On June 1, CISA added CVE-2024-21182 — an unauthenticated flaw in the core of Oracle WebLogic Server — to its Known Exploited Vulnerabilities catalog. CISA only adds CVEs to the KEV list when it has evidence of real-world exploitation, and this one has carried a public proof-of-concept since late 2024. Oracle patched it in the July 2024 Critical Patch Update, which means the exposure here is not a missing fix. It is the long tail of internet-facing WebLogic instances that nobody has touched in two years.

If you run WebLogic anywhere a hostile network can reach it, this is your morning’s work.

The bug

CVE-2024-21182 lives in the Core component of Oracle WebLogic Server, part of Oracle Fusion Middleware. An unauthenticated attacker with network access over the T3 or IIOP protocols can compromise the server. Oracle scores it CVSS 7.5 with the vector AV:N/AC:L/PR:N/UI:N/C:H/I:N/A:N — network attack vector, low complexity, no privileges, no user interaction, high confidentiality impact. Affected releases are 12.2.1.4.0 and 14.1.1.0.0.

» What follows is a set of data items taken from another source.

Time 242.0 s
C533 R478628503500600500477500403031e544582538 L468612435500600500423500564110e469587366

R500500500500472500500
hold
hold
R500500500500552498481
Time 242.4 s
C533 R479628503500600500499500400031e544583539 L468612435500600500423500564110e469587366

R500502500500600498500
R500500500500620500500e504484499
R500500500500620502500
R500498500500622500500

T3 is WebLogic’s proprietary binary RMI protocol, and it has been the soft underbelly of the product for the better part of a decade. The T3 listener rides on the same port as the admin/managed server — 7001 by default, 7002 for TLS — and it accepts serialized Java objects. That object stream is the recurring problem: WebLogic’s history of T3/IIOP deserialization flaws (CVE-2015-4852, CVE-2020-2551, CVE-2020-14882, and a long line after) all trace back to the server deserializing attacker-controlled data before any authentication completes. CVE-2024-21182 is the latest entry in that lineage, and because the listener answers before a credential exchange, the vulnerable code path is reachable pre-auth.

Why it is being exploited now

Nothing about the bug changed. The exposure did. WebLogic backs core business systems — ERP, banking middleware, government portals — that are slow to patch and frequently left listening on 7001 far longer than anyone intends. A public PoC plus a two-year patch gap is exactly the profile attackers automate against.

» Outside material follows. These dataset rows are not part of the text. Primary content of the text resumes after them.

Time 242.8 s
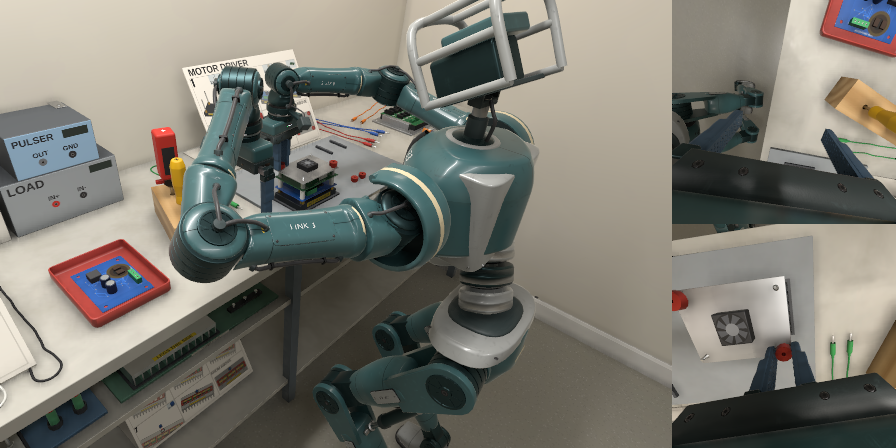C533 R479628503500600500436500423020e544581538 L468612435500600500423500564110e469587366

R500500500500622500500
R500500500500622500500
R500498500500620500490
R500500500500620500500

Security researchers reported an uptick in exploitation attempts through mid-to-late May 2026, with honeypots logging scans and payloads against ports 7001 and 7002. Reported post-exploitation activity tracks the usual WebLogic playbook: cryptocurrency miners dropped onto the host, Cobalt Strike beacons for persistence, and in some cases ransomware staging. Treat those reports as directional rather than gospel, but the KEV listing itself is confirmation enough that this is live.

Am I affected?

You are in scope if you run WebLogic 12.2.1.4.0 or 14.1.1.0.0 and have not applied the July 2024 CPU or any quarterly CPU since. The fastest triage:

  • Inventory every WebLogic instance and check the patch level against the July 2024 CPU baseline.
  • Identify which instances expose a T3/IIOP listener (default 7001/7002) to untrusted networks. Anything reachable from the internet is a priority-one finding.
  • Hunt for compromise already in progress: unexpected child processes spawned by the WebLogic JVM, new cron/scheduled tasks, unfamiliar JSP files in deployment directories, outbound connections to mining pools or C2.

Mitigation

  1. Patch. Apply the July 2024 Critical Patch Update or, better, the most recent quarterly CPU. This is the only real fix.
  2. If you cannot patch today, throttle T3. Use a WebLogic connection filter (weblogic.security.net.ConnectionFilterImpl) to allowlist only the hosts that legitimately need T3/IIOP, and deny the rest. Disable T3/IIOP entirely on servers that do not require it.
  3. Get the listener off the internet. Block 7001/7002 at the perimeter. A WebLogic T3 port should never face the public network — put it behind a VPN or management segment.
  4. Monitor. Watch for deserialization-style payloads against the T3 endpoint and for the post-exploitation indicators above.

Federal civilian agencies fall under BOD 22-01 and have the standard three-week KEV remediation window. Everyone else should move faster — the patch has been sitting on Oracle’s download server since July 2024, and the attackers already have the exploit.